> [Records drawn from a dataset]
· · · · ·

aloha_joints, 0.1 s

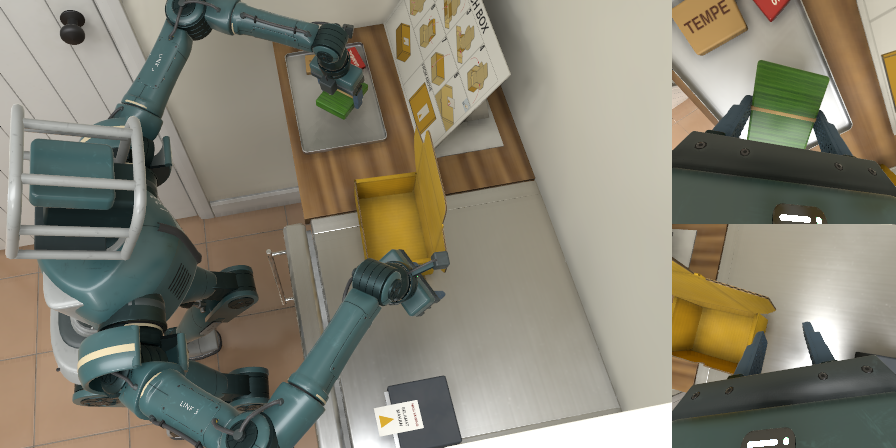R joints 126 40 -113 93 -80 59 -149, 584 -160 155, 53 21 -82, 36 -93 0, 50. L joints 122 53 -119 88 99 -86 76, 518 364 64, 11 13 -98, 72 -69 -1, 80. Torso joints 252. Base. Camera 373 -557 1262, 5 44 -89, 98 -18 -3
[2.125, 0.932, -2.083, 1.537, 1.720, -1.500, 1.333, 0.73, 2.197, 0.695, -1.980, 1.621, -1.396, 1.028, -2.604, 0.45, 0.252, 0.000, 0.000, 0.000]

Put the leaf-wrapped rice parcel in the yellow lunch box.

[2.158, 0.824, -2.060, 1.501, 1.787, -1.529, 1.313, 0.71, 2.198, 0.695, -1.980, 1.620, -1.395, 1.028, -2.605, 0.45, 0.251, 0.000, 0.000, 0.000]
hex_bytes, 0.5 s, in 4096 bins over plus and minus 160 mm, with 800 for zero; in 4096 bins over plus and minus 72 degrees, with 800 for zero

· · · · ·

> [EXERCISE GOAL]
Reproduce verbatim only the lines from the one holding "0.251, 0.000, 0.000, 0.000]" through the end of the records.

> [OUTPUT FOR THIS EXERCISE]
[2.158, 0.824, -2.060, 1.501, 1.787, -1.529, 1.313, 0.71, 2.198, 0.695, -1.980, 1.620, -1.395, 1.028, -2.605, 0.45, 0.251, 0.000, 0.000, 0.000]
hex_bytes, 0.5 s, in 4096 bins over plus and minus 160 mm, with 800 for zero; in 4096 bins over plus and minus 72 degrees, with 800 for zero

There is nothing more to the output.